Jakob Ingebrigtsen was a disappointed young man Sunday night when he failed to win a medal at the World Championships in Doha. PHOTO: NRK screen grab

“I am extremely disappointed,” he told Norwegian Broadcasting (NRK) just after the race that was dominated by Timothy Cheruiyot of Kenya, who was so far in front of the others that they were only competing against each other. When it was all over, Cheruiyot’s fellow Kenyan Taoufik Makhloufi was second and Macin Lewandowsi of Poland was third.
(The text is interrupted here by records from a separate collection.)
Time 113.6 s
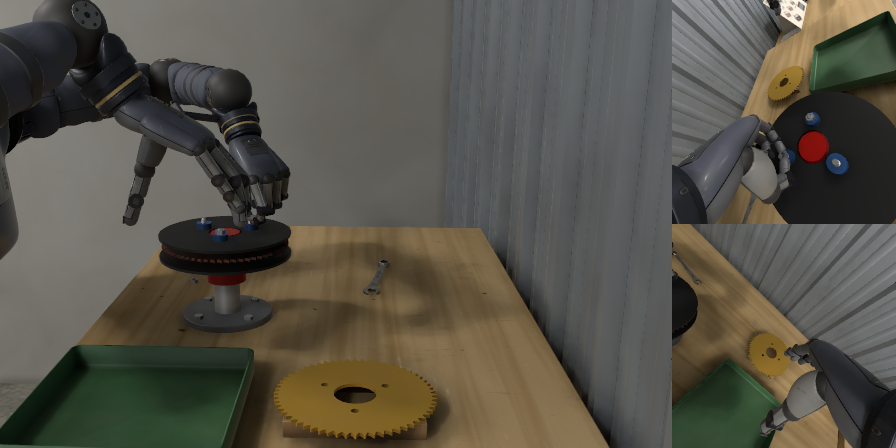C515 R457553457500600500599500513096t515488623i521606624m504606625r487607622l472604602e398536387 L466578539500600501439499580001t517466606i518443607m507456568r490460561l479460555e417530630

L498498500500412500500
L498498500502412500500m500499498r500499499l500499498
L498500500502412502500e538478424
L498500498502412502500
There was no medal for Ingebrigtsen, the youngest of Norway’s Ingebrigtsen brothers who had also all competed in the gruelling 5,000-meter race just a few days ago and failed to place. Rivals questioned why they had done so, suggesting before Sunday night’s final began that Jakob (the only Ingebrigtsen who made it to the 1500-meter final) “must be exhausted” after the 5000-meter. If all had gone well, however, they’d had the chance of making history.

‘Just so sad’
Instead Filip Ingebrigtsen failed to qualify for the final on Friday, ending up 7th in the semi-final that was hyped so much in Norway that NRK had delayed its nightly national newscast by 25 minutes just to accommodate it. It was all left to Jakob to restore the family’s honour, and he failed to do so, ending up with a time of three minutes, 31.70 seconds.

“This is one of the worst things I’ve been involved in,” continued Jakob in his diatribe on NRK. He claimed he’d lost “against folks I should have beat,” adding that he wished “I could stand here and prove that the others were worse than me.” He concluded by saying he was “just so sad about the result.”
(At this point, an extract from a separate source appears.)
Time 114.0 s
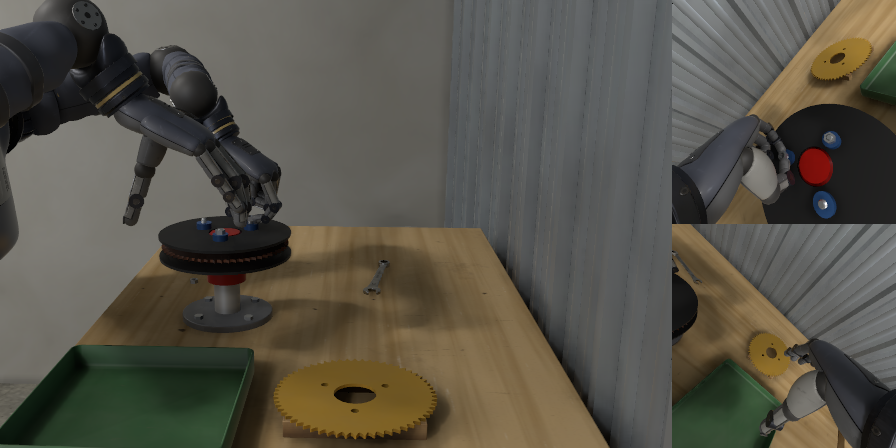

For more on the Ingebrigtsen brothers as an international phenomenon, read Norwegian researchers’ view on them (external link).

Jakob’s coach and father Gjert Ingebrigtsen, who never passes up an opportunity to offer his opinion, said later that his son’s outburst was simply a result of his own disappointment. The elder Ingebrigtsen, not known for handing out compliments to his own sons, countered that Jakob’s race “was a fantastic presentation. He (Jakob) just has higher ambitions, and he should have.”

The World Championships in Qatar thus ended for Norway with just one medal, the gold won by Karsten Warholm in the 400-meter hurdles. Rivals suggested the Ingebrigtsen brothers made a mistake by also taking part in the 5,000-meter race last week that none won and could have cost them Filip’s and Jakob’s strength in the end.

In fact, Cheruiyot took command of the men’s 1,500-meter race from the very beginning and was far out in front of the other 11 competing. He won with a time of 3:29.26. Filip told NRK that his younger brother “isn’t satisfied with anything. But he was very close.”